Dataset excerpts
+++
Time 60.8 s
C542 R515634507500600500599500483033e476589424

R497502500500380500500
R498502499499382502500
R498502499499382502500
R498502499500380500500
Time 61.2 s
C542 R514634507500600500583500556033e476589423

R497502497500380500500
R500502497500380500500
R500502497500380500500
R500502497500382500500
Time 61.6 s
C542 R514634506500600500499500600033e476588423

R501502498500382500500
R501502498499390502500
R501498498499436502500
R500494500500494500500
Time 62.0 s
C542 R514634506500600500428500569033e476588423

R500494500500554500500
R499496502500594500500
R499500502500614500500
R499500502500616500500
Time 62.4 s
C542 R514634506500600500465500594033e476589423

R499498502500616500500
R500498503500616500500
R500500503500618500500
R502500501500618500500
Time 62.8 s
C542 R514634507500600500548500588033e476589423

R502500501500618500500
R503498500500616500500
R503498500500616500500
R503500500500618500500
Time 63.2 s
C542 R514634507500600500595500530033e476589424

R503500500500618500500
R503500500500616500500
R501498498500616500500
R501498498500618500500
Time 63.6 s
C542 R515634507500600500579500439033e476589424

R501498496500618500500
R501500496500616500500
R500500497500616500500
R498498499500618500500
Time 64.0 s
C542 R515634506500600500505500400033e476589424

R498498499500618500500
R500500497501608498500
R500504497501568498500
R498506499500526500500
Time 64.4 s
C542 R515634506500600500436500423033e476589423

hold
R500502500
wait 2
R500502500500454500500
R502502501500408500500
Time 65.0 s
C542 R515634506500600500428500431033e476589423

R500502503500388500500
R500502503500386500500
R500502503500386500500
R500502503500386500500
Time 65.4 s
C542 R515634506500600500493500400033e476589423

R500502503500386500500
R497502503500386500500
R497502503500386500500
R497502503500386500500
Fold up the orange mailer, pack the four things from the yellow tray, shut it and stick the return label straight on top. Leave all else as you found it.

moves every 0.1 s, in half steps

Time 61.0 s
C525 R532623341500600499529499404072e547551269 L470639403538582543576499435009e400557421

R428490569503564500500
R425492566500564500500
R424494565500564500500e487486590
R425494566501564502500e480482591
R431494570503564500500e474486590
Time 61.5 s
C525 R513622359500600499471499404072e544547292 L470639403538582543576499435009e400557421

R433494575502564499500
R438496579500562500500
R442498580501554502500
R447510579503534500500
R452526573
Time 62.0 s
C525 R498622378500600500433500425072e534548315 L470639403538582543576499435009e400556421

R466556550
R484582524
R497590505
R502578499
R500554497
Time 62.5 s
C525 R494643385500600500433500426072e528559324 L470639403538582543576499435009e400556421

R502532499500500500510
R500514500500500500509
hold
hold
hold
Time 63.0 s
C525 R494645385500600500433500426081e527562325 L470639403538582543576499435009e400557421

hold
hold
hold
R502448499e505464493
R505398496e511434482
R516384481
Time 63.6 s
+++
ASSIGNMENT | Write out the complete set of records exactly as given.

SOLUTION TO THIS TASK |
Time 60.8 s
C542 R515634507500600500599500483033e476589424

R497502500500380500500
R498502499499382502500
R498502499499382502500
R498502499500380500500
Time 61.2 s
C542 R514634507500600500583500556033e476589423

R497502497500380500500
R500502497500380500500
R500502497500380500500
R500502497500382500500
Time 61.6 s
C542 R514634506500600500499500600033e476588423

R501502498500382500500
R501502498499390502500
R501498498499436502500
R500494500500494500500
Time 62.0 s
C542 R514634506500600500428500569033e476588423

R500494500500554500500
R499496502500594500500
R499500502500614500500
R499500502500616500500
Time 62.4 s
C542 R514634506500600500465500594033e476589423

R499498502500616500500
R500498503500616500500
R500500503500618500500
R502500501500618500500
Time 62.8 s
C542 R514634507500600500548500588033e476589423

R502500501500618500500
R503498500500616500500
R503498500500616500500
R503500500500618500500
Time 63.2 s
C542 R514634507500600500595500530033e476589424

R503500500500618500500
R503500500500616500500
R501498498500616500500
R501498498500618500500
Time 63.6 s
C542 R515634507500600500579500439033e476589424

R501498496500618500500
R501500496500616500500
R500500497500616500500
R498498499500618500500
Time 64.0 s
C542 R515634506500600500505500400033e476589424

R498498499500618500500
R500500497501608498500
R500504497501568498500
R498506499500526500500
Time 64.4 s
C542 R515634506500600500436500423033e476589423

hold
R500502500
wait 2
R500502500500454500500
R502502501500408500500
Time 65.0 s
C542 R515634506500600500428500431033e476589423

R500502503500388500500
R500502503500386500500
R500502503500386500500
R500502503500386500500
Time 65.4 s
C542 R515634506500600500493500400033e476589423

R500502503500386500500
R497502503500386500500
R497502503500386500500
R497502503500386500500
Fold up the orange mailer, pack the four things from the yellow tray, shut it and stick the return label straight on top. Leave all else as you found it.

moves every 0.1 s, in half steps

Time 61.0 s
C525 R532623341500600499529499404072e547551269 L470639403538582543576499435009e400557421

R428490569503564500500
R425492566500564500500
R424494565500564500500e487486590
R425494566501564502500e480482591
R431494570503564500500e474486590
Time 61.5 s
C525 R513622359500600499471499404072e544547292 L470639403538582543576499435009e400557421

R433494575502564499500
R438496579500562500500
R442498580501554502500
R447510579503534500500
R452526573
Time 62.0 s
C525 R498622378500600500433500425072e534548315 L470639403538582543576499435009e400556421

R466556550
R484582524
R497590505
R502578499
R500554497
Time 62.5 s
C525 R494643385500600500433500426072e528559324 L470639403538582543576499435009e400556421

R502532499500500500510
R500514500500500500509
hold
hold
hold
Time 63.0 s
C525 R494645385500600500433500426081e527562325 L470639403538582543576499435009e400557421

hold
hold
hold
R502448499e505464493
R505398496e511434482
R516384481
Time 63.6 s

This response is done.